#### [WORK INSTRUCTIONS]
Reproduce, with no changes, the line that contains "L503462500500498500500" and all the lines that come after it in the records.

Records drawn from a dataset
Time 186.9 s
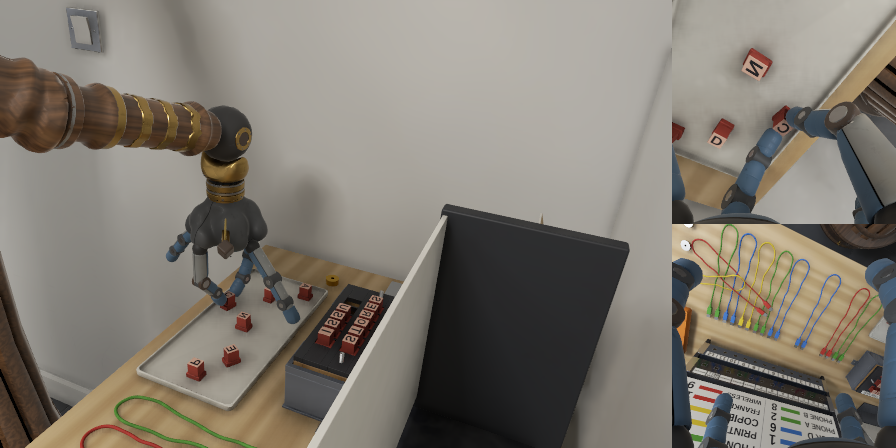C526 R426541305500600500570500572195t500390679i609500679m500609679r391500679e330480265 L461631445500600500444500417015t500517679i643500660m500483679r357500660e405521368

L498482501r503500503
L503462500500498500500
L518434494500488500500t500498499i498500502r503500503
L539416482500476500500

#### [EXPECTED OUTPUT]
L503462500500498500500
L518434494500488500500t500498499i498500502r503500503
L539416482500476500500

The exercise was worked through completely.